Sekhmet a beaucoup à voir avec une divinité ouest-africaine appelée Sakpata chez les Ewe, les Adja et les Fon du Togo, du Bénin et du Ghana. En période d’épidémie causée par Sakpata, il ne fallait par exemple pas verser de sang au sol sous peine de voir sa colère s’amplifier et l’épidémie se propager. De la même manière, un conte fon rapporte comment Sakpata a été empêché par l’être suprême de continuer à commettre ses nombreux massacres.
Il existe un équivalent de Sakpata chez des populations voisines des Fon, les Yoruba. Sakpata y est appelé Shankpannan. Dans les années 80, Anthony Buckley a recueilli auprès d’un traditionaliste yoruba du Nigéria appelé Fatoogun les propos suivants:
Oui, Shankpannan fait le bien comme le mal. Chaque esprit peut aider les gens à sa manière. Shankpannan est aussi le possesseur du soleil et nous savons tous que le soleil nous fait du bien. C’est aussi lui qui est responsable des mouvements du soleil dans le ciel comme un canoé.
(…)
Quand Shankpannan arrive dans le monde, il est accompagné par des Eburu, aussi appelés woroko (un type d’esprits). Ce sont des choses qui causent le mauvais vent. Quand ce mauvais vent souffle sur qui que ce soit, il se transformera en variole. Shankpannan utilise un type de flèche conne sous le nom Ofa Shankpannan. Quand il décoche une flèche dans l’air, la variole touchera la personne, l’arbre ou l’animal, peu importe ce que le vent de la flèche touchera.
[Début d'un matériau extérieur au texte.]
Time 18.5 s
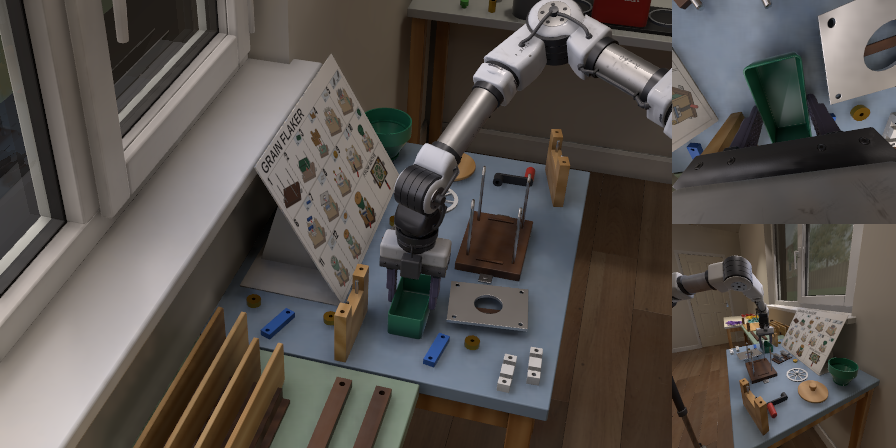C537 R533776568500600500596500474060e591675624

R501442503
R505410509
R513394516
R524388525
Woroko sort de la flèche sous la forme d’un vent.
(…)
Ces passages suggèrent un intéressant parallèle avec Sekhmet, son ambivalence, le fait qu’elle soit associée au soleil, qu’elle le protège, et surtout qu’elle soit responsable de ses mouvements dans une barque dans le ciel, exactement comme Sekhmet dans la barque de Ré.
En outre, il est intéressant de noter que Shankpannan comme Sekhmet décochent des flèches pour atteindre leurs victimes de maladies. Chez les Yoruba, de la flèche sortent des esprits. En Egypte ancienne, le mot utilisé pour utiliser les flèches de Sekhmet est le même que celui pour ses démons.
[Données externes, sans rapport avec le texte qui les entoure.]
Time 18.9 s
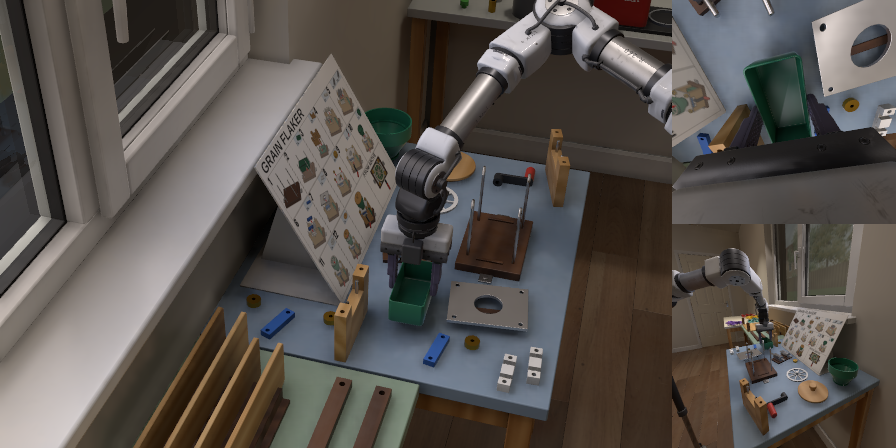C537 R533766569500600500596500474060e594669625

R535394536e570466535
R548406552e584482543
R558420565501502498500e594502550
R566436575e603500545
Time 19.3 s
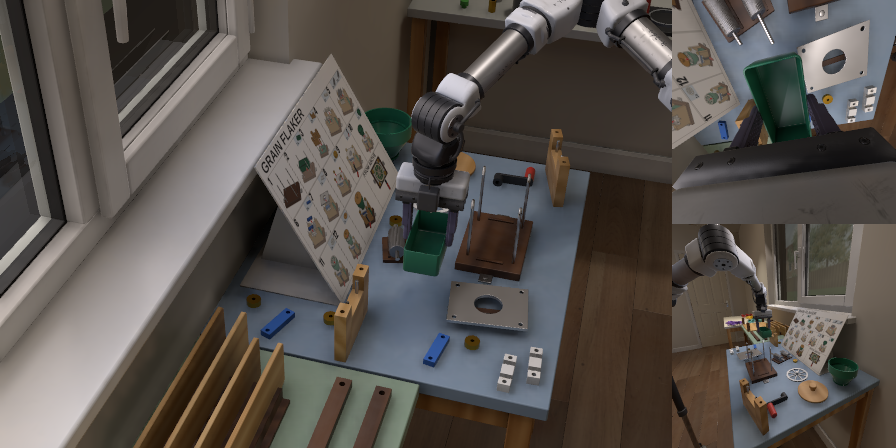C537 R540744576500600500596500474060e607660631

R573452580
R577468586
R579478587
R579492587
Le mot Sekhmet, comme on l’a dit signifie la puissante. sḫm signifie ‘puissant’ et le suffixe -t marque le féminin en égyptien ancien. En Afrique noire, le mot sḫm a des parallèles dans des langues parlées par des Noirs comme le kikongo sik-am-a ‘être solide’ ou le swahili et le kinyarwanda sukuma ‘pousser, inciter, donner du courage’.
Dans une perspective de linguistique constructive, en swahili, la future langue panafricaine, sukuma pourrait être mobilisé pour signifier des références propres ou figurées à Sekhmet et à ce qu’elle incarne. Sekhmet était une entité féminine combattante et le mot msukumi (wa kike) ‘celle qui pousse, qui encourage’ pourrait être utilisé pour désigner des femmes, qui comme Sekhmet sont combatives ou guerrières.
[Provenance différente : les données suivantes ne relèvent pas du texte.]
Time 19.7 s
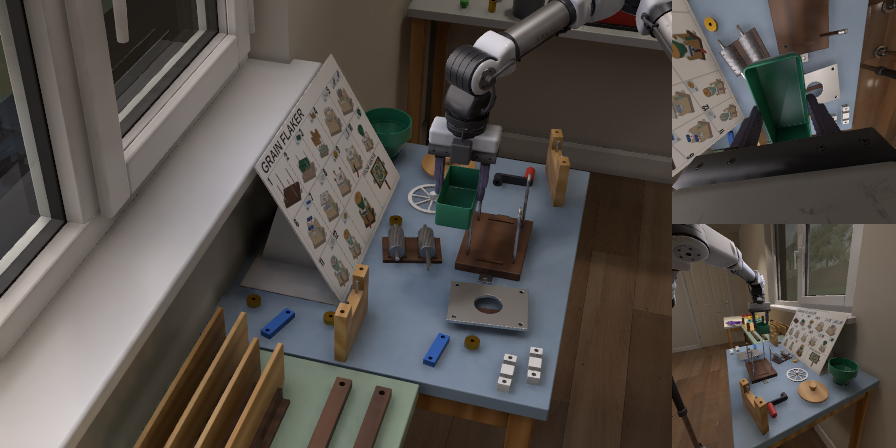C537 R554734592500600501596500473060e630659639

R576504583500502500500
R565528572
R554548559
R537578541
En ce qui concerne la divinité Sekhmet dans son acception la plus ancienne, msukumizi pourrait servir à la désigner avec le sens de celle qui blâme, qui cause la maladie. De la même manière, kisukumi désigne une femme souffrant d’un bouton sur ses parties intimes et qui peut coûter la vie de plusieurs de ses maris successifs, ce qui pourrait correspondre au caractère épidémique des afflictions causées par Sekhmet, le caractère féminin en prime.